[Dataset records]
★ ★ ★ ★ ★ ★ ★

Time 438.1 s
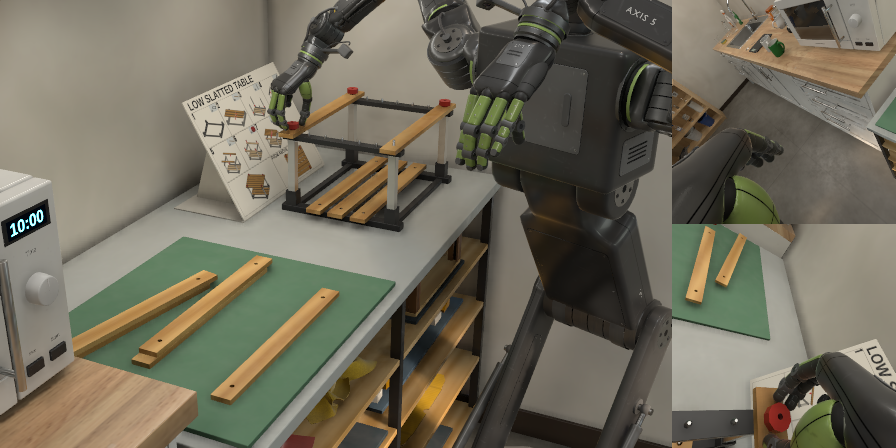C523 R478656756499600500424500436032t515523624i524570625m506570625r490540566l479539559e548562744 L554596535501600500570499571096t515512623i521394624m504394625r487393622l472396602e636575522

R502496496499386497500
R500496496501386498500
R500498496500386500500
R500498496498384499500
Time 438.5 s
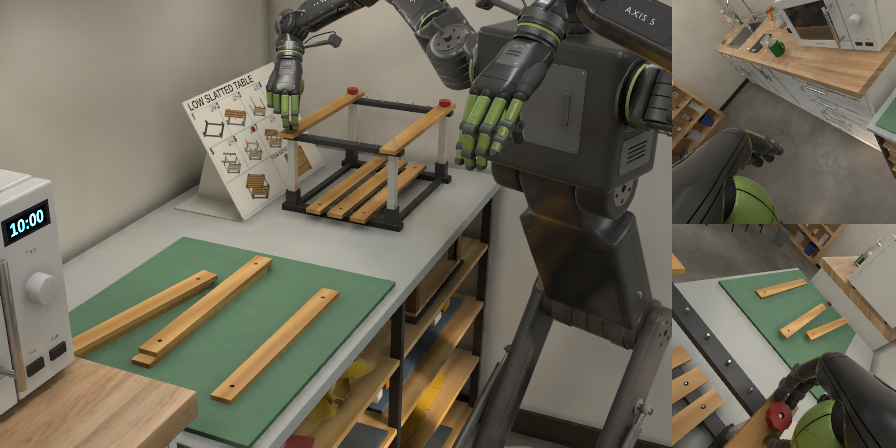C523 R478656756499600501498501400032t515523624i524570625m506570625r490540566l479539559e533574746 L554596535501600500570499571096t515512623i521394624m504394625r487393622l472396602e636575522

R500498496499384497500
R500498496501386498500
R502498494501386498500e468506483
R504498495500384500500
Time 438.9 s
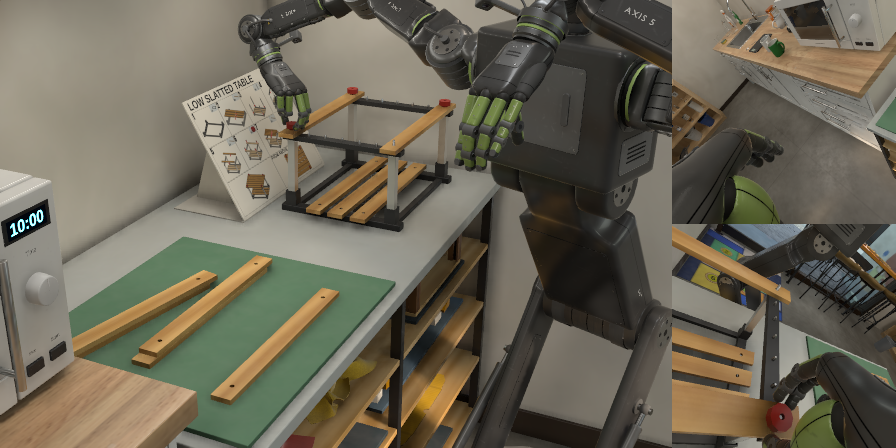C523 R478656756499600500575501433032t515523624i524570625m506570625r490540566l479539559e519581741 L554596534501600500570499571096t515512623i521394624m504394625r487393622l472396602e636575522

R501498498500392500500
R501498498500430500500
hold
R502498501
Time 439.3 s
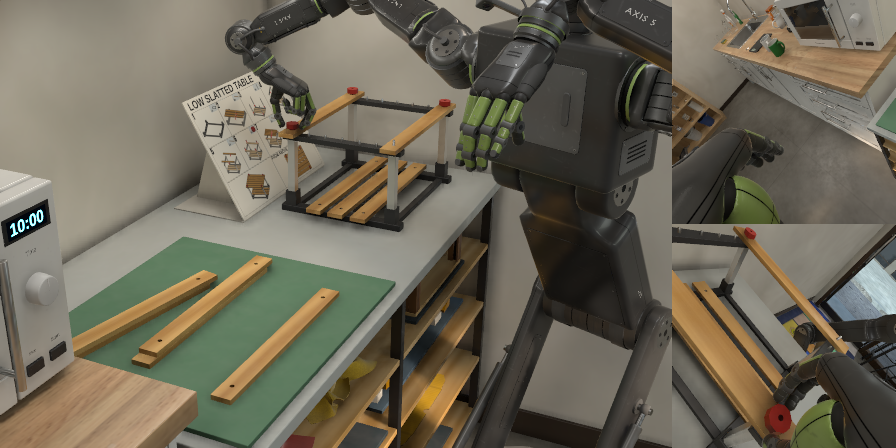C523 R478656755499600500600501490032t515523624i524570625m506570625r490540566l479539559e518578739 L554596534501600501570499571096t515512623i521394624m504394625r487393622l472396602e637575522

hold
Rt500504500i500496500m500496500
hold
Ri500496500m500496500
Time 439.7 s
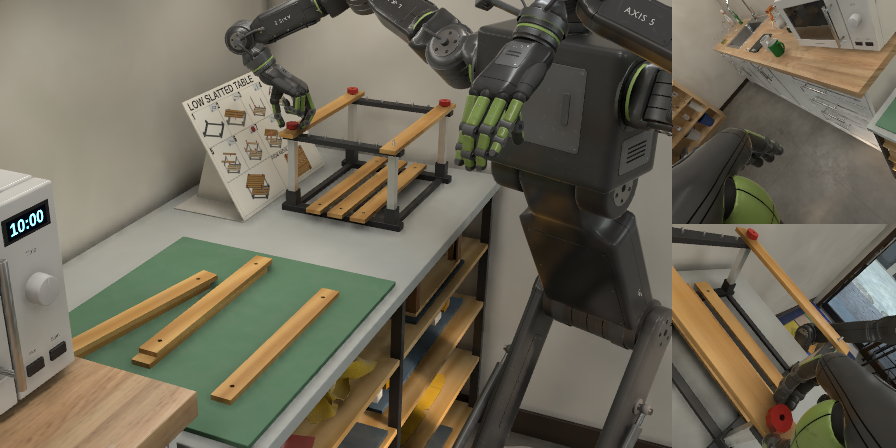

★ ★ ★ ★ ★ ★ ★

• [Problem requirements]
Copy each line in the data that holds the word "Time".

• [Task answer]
Time 438.1 s
Time 438.5 s
Time 438.9 s
Time 439.3 s
Time 439.7 s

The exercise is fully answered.